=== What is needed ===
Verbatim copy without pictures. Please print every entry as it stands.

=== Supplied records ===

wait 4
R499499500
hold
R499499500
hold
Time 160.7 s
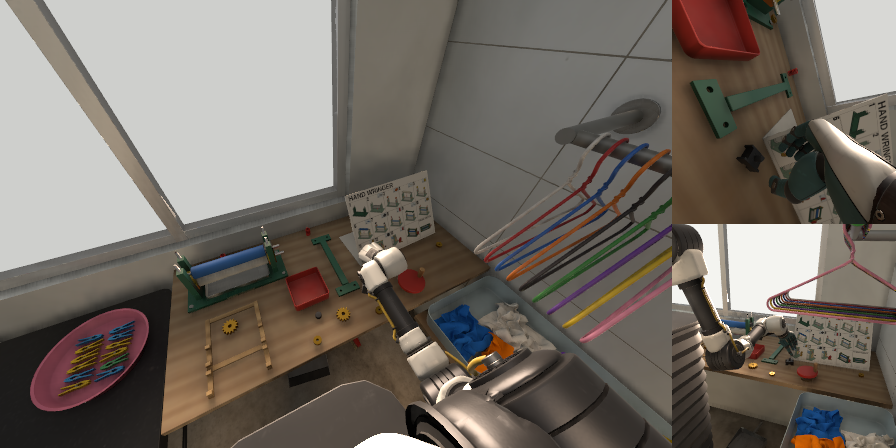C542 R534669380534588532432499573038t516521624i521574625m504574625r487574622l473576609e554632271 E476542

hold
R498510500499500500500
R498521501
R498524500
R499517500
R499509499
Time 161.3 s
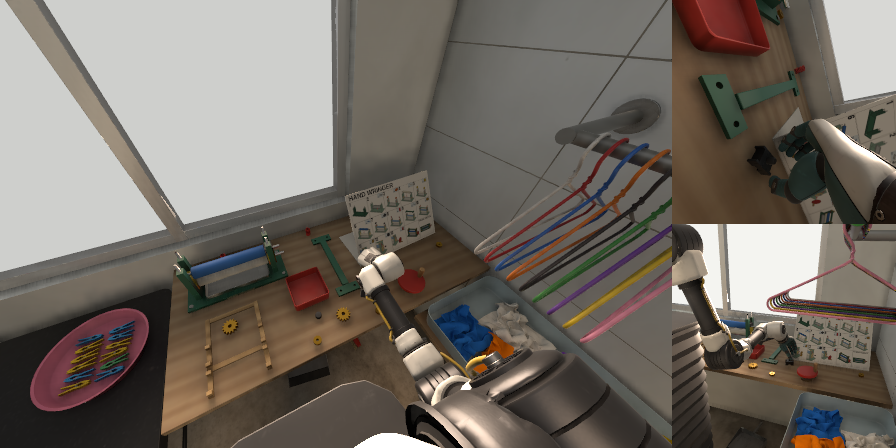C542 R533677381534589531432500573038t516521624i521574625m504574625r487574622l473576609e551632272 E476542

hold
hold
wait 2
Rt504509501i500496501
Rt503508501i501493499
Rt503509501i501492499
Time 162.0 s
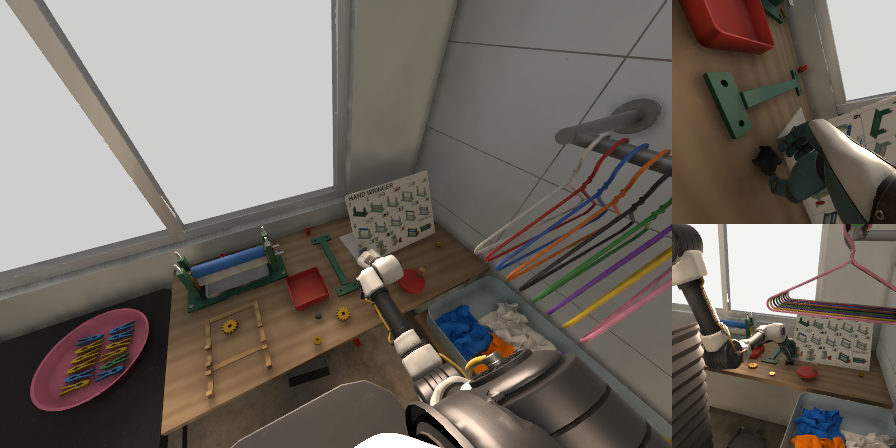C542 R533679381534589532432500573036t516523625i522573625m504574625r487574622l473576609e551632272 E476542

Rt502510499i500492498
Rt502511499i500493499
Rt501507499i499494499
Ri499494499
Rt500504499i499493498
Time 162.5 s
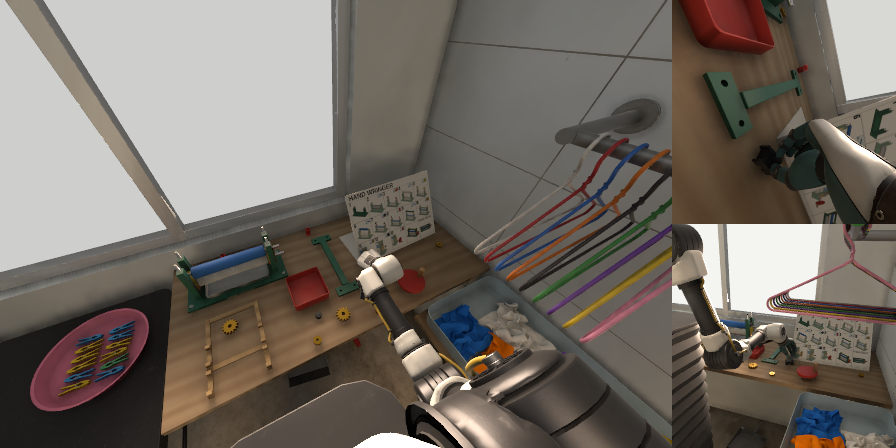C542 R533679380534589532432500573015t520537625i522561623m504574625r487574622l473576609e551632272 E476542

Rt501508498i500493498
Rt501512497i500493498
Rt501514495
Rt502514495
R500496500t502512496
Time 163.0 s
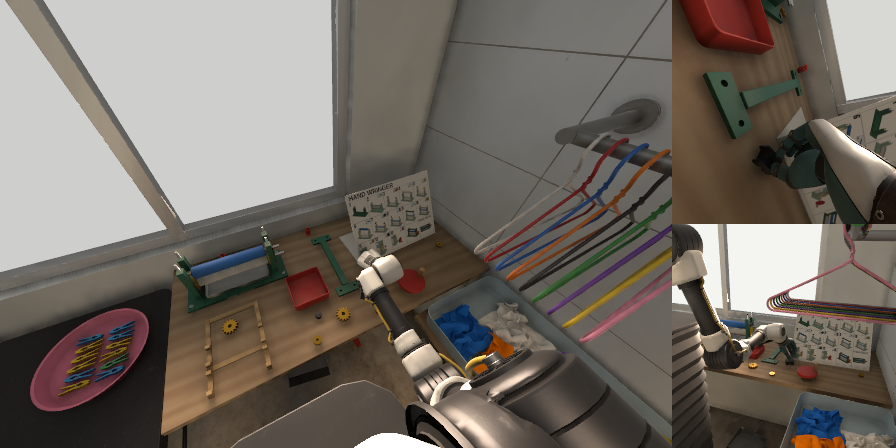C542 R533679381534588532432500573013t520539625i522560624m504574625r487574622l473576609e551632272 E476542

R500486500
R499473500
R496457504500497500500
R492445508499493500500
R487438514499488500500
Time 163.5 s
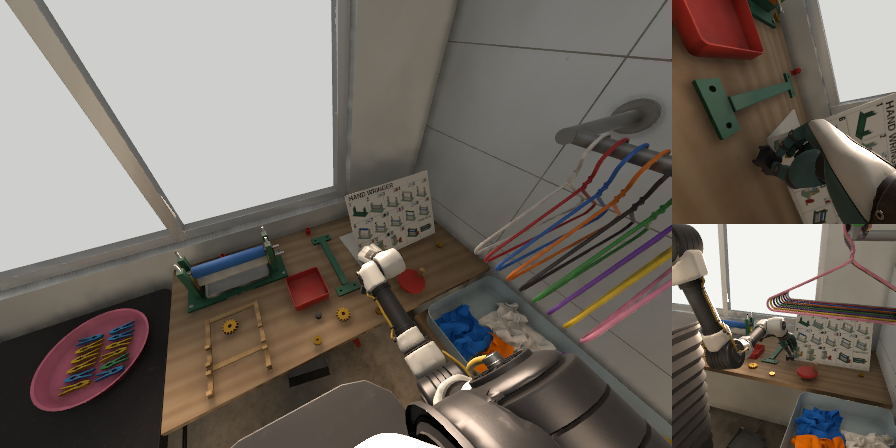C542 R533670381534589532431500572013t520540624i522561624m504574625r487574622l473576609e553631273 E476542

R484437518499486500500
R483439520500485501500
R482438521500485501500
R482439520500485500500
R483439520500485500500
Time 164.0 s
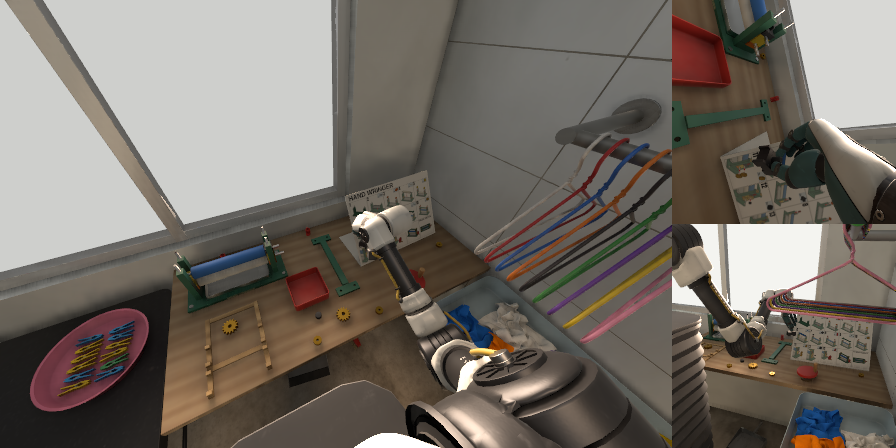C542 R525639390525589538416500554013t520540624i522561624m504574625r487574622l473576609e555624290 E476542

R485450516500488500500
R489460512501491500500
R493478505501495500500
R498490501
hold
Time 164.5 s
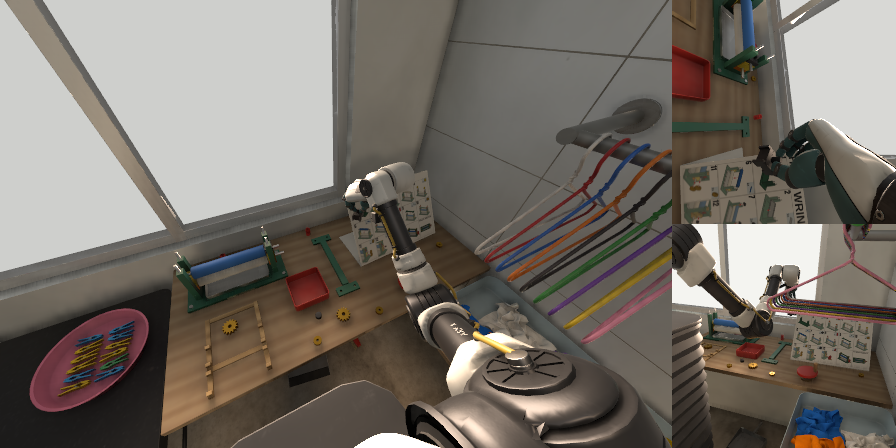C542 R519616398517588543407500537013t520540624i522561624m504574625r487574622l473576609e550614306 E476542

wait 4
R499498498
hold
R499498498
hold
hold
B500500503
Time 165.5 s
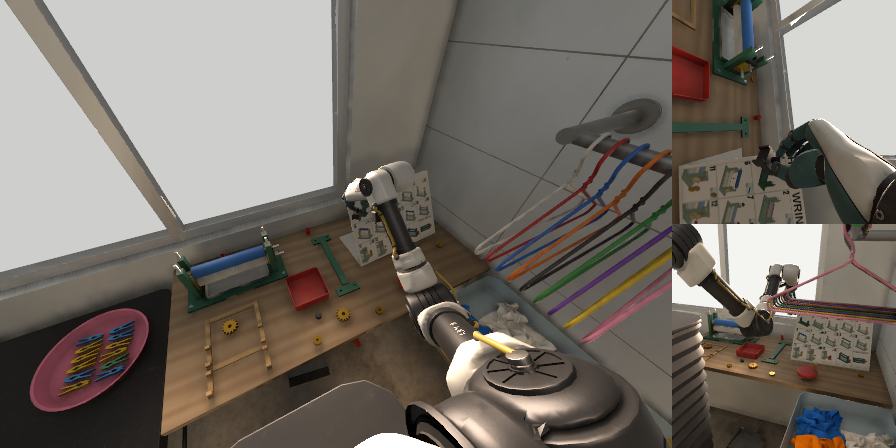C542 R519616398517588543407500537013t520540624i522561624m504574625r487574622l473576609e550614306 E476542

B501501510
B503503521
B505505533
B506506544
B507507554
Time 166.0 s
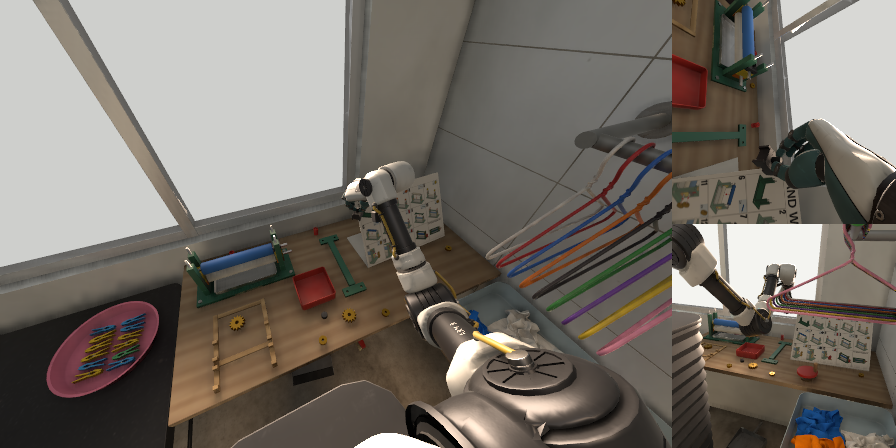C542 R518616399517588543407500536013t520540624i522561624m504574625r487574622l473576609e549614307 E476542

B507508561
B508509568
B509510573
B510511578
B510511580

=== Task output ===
wait 4
R499499500
hold
R499499500
hold
Time 160.7 s
C542 R534669380534588532432499573038t516521624i521574625m504574625r487574622l473576609e554632271 E476542

hold
R498510500499500500500
R498521501
R498524500
R499517500
R499509499
Time 161.3 s
C542 R533677381534589531432500573038t516521624i521574625m504574625r487574622l473576609e551632272 E476542

hold
hold
wait 2
Rt504509501i500496501
Rt503508501i501493499
Rt503509501i501492499
Time 162.0 s
C542 R533679381534589532432500573036t516523625i522573625m504574625r487574622l473576609e551632272 E476542

Rt502510499i500492498
Rt502511499i500493499
Rt501507499i499494499
Ri499494499
Rt500504499i499493498
Time 162.5 s
C542 R533679380534589532432500573015t520537625i522561623m504574625r487574622l473576609e551632272 E476542

Rt501508498i500493498
Rt501512497i500493498
Rt501514495
Rt502514495
R500496500t502512496
Time 163.0 s
C542 R533679381534588532432500573013t520539625i522560624m504574625r487574622l473576609e551632272 E476542

R500486500
R499473500
R496457504500497500500
R492445508499493500500
R487438514499488500500
Time 163.5 s
C542 R533670381534589532431500572013t520540624i522561624m504574625r487574622l473576609e553631273 E476542

R484437518499486500500
R483439520500485501500
R482438521500485501500
R482439520500485500500
R483439520500485500500
Time 164.0 s
C542 R525639390525589538416500554013t520540624i522561624m504574625r487574622l473576609e555624290 E476542

R485450516500488500500
R489460512501491500500
R493478505501495500500
R498490501
hold
Time 164.5 s
C542 R519616398517588543407500537013t520540624i522561624m504574625r487574622l473576609e550614306 E476542

wait 4
R499498498
hold
R499498498
hold
hold
B500500503
Time 165.5 s
C542 R519616398517588543407500537013t520540624i522561624m504574625r487574622l473576609e550614306 E476542

B501501510
B503503521
B505505533
B506506544
B507507554
Time 166.0 s
C542 R518616399517588543407500536013t520540624i522561624m504574625r487574622l473576609e549614307 E476542

B507508561
B508509568
B509510573
B510511578
B510511580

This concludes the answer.